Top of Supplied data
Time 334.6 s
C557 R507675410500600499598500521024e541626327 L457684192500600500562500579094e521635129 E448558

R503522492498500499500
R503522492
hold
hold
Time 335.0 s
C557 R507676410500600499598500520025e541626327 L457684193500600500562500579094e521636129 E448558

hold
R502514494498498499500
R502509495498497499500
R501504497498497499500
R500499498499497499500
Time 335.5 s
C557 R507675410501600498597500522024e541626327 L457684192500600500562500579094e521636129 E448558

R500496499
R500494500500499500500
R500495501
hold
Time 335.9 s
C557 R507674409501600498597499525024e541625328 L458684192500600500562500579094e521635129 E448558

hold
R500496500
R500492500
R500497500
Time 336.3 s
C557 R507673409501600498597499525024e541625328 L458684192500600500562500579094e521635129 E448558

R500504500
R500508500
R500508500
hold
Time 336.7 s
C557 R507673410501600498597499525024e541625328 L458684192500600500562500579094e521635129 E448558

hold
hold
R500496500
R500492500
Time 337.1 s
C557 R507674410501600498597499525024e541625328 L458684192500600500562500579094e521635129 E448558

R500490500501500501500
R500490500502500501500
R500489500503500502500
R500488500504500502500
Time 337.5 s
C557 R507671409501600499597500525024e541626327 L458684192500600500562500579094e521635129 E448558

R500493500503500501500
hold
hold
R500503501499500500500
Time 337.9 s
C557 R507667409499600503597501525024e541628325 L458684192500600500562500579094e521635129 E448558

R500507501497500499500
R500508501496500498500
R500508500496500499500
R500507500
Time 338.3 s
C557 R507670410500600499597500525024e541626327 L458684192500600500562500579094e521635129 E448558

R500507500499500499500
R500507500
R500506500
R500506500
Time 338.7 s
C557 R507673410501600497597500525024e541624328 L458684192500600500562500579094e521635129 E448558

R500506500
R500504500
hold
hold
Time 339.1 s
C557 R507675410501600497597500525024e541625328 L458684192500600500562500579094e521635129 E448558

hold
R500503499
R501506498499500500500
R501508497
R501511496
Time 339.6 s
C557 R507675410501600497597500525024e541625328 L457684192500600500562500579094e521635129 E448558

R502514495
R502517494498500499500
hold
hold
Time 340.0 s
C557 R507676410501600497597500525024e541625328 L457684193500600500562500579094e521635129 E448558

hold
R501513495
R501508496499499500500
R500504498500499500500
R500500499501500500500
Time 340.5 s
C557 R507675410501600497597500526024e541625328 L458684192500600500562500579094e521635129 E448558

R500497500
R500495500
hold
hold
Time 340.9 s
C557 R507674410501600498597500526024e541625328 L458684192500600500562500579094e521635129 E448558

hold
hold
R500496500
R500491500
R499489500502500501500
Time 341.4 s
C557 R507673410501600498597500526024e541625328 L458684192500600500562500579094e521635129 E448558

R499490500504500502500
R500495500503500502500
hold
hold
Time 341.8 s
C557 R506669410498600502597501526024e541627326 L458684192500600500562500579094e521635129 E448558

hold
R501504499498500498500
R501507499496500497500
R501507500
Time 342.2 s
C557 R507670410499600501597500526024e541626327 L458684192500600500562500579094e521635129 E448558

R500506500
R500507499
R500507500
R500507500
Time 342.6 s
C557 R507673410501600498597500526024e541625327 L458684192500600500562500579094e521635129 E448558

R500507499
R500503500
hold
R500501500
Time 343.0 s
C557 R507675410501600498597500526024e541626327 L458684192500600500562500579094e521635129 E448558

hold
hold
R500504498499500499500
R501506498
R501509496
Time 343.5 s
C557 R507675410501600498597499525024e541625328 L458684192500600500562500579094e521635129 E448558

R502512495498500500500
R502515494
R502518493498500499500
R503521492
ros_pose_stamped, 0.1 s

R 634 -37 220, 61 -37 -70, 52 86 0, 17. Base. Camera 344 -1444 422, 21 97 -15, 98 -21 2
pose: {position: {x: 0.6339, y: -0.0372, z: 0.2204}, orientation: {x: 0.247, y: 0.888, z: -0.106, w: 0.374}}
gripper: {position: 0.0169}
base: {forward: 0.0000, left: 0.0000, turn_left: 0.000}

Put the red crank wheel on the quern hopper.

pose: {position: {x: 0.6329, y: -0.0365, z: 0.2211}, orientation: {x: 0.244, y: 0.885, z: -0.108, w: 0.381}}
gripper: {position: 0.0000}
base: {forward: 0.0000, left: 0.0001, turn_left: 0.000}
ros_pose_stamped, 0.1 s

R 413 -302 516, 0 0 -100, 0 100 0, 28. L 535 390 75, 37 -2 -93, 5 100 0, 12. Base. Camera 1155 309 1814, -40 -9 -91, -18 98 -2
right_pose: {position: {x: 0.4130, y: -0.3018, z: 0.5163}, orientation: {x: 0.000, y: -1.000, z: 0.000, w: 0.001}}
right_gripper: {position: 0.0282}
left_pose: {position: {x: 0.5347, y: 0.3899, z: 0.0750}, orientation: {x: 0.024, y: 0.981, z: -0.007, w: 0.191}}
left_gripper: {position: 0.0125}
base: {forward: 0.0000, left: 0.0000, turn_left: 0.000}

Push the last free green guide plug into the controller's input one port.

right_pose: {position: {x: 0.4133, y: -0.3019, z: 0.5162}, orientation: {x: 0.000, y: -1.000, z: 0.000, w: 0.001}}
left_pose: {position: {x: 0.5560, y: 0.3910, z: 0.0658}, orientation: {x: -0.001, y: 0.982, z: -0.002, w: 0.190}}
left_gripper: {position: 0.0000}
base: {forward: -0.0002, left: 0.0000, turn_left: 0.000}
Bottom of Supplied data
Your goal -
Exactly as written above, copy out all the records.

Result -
Time 334.6 s
C557 R507675410500600499598500521024e541626327 L457684192500600500562500579094e521635129 E448558

R503522492498500499500
R503522492
hold
hold
Time 335.0 s
C557 R507676410500600499598500520025e541626327 L457684193500600500562500579094e521636129 E448558

hold
R502514494498498499500
R502509495498497499500
R501504497498497499500
R500499498499497499500
Time 335.5 s
C557 R507675410501600498597500522024e541626327 L457684192500600500562500579094e521636129 E448558

R500496499
R500494500500499500500
R500495501
hold
Time 335.9 s
C557 R507674409501600498597499525024e541625328 L458684192500600500562500579094e521635129 E448558

hold
R500496500
R500492500
R500497500
Time 336.3 s
C557 R507673409501600498597499525024e541625328 L458684192500600500562500579094e521635129 E448558

R500504500
R500508500
R500508500
hold
Time 336.7 s
C557 R507673410501600498597499525024e541625328 L458684192500600500562500579094e521635129 E448558

hold
hold
R500496500
R500492500
Time 337.1 s
C557 R507674410501600498597499525024e541625328 L458684192500600500562500579094e521635129 E448558

R500490500501500501500
R500490500502500501500
R500489500503500502500
R500488500504500502500
Time 337.5 s
C557 R507671409501600499597500525024e541626327 L458684192500600500562500579094e521635129 E448558

R500493500503500501500
hold
hold
R500503501499500500500
Time 337.9 s
C557 R507667409499600503597501525024e541628325 L458684192500600500562500579094e521635129 E448558

R500507501497500499500
R500508501496500498500
R500508500496500499500
R500507500
Time 338.3 s
C557 R507670410500600499597500525024e541626327 L458684192500600500562500579094e521635129 E448558

R500507500499500499500
R500507500
R500506500
R500506500
Time 338.7 s
C557 R507673410501600497597500525024e541624328 L458684192500600500562500579094e521635129 E448558

R500506500
R500504500
hold
hold
Time 339.1 s
C557 R507675410501600497597500525024e541625328 L458684192500600500562500579094e521635129 E448558

hold
R500503499
R501506498499500500500
R501508497
R501511496
Time 339.6 s
C557 R507675410501600497597500525024e541625328 L457684192500600500562500579094e521635129 E448558

R502514495
R502517494498500499500
hold
hold
Time 340.0 s
C557 R507676410501600497597500525024e541625328 L457684193500600500562500579094e521635129 E448558

hold
R501513495
R501508496499499500500
R500504498500499500500
R500500499501500500500
Time 340.5 s
C557 R507675410501600497597500526024e541625328 L458684192500600500562500579094e521635129 E448558

R500497500
R500495500
hold
hold
Time 340.9 s
C557 R507674410501600498597500526024e541625328 L458684192500600500562500579094e521635129 E448558

hold
hold
R500496500
R500491500
R499489500502500501500
Time 341.4 s
C557 R507673410501600498597500526024e541625328 L458684192500600500562500579094e521635129 E448558

R499490500504500502500
R500495500503500502500
hold
hold
Time 341.8 s
C557 R506669410498600502597501526024e541627326 L458684192500600500562500579094e521635129 E448558

hold
R501504499498500498500
R501507499496500497500
R501507500
Time 342.2 s
C557 R507670410499600501597500526024e541626327 L458684192500600500562500579094e521635129 E448558

R500506500
R500507499
R500507500
R500507500
Time 342.6 s
C557 R507673410501600498597500526024e541625327 L458684192500600500562500579094e521635129 E448558

R500507499
R500503500
hold
R500501500
Time 343.0 s
C557 R507675410501600498597500526024e541626327 L458684192500600500562500579094e521635129 E448558

hold
hold
R500504498499500499500
R501506498
R501509496
Time 343.5 s
C557 R507675410501600498597499525024e541625328 L458684192500600500562500579094e521635129 E448558

R502512495498500500500
R502515494
R502518493498500499500
R503521492
ros_pose_stamped, 0.1 s

R 634 -37 220, 61 -37 -70, 52 86 0, 17. Base. Camera 344 -1444 422, 21 97 -15, 98 -21 2
pose: {position: {x: 0.6339, y: -0.0372, z: 0.2204}, orientation: {x: 0.247, y: 0.888, z: -0.106, w: 0.374}}
gripper: {position: 0.0169}
base: {forward: 0.0000, left: 0.0000, turn_left: 0.000}

Put the red crank wheel on the quern hopper.

pose: {position: {x: 0.6329, y: -0.0365, z: 0.2211}, orientation: {x: 0.244, y: 0.885, z: -0.108, w: 0.381}}
gripper: {position: 0.0000}
base: {forward: 0.0000, left: 0.0001, turn_left: 0.000}
ros_pose_stamped, 0.1 s

R 413 -302 516, 0 0 -100, 0 100 0, 28. L 535 390 75, 37 -2 -93, 5 100 0, 12. Base. Camera 1155 309 1814, -40 -9 -91, -18 98 -2
right_pose: {position: {x: 0.4130, y: -0.3018, z: 0.5163}, orientation: {x: 0.000, y: -1.000, z: 0.000, w: 0.001}}
right_gripper: {position: 0.0282}
left_pose: {position: {x: 0.5347, y: 0.3899, z: 0.0750}, orientation: {x: 0.024, y: 0.981, z: -0.007, w: 0.191}}
left_gripper: {position: 0.0125}
base: {forward: 0.0000, left: 0.0000, turn_left: 0.000}

Push the last free green guide plug into the controller's input one port.

right_pose: {position: {x: 0.4133, y: -0.3019, z: 0.5162}, orientation: {x: 0.000, y: -1.000, z: 0.000, w: 0.001}}
left_pose: {position: {x: 0.5560, y: 0.3910, z: 0.0658}, orientation: {x: -0.001, y: 0.982, z: -0.002, w: 0.190}}
left_gripper: {position: 0.0000}
base: {forward: -0.0002, left: 0.0000, turn_left: 0.000}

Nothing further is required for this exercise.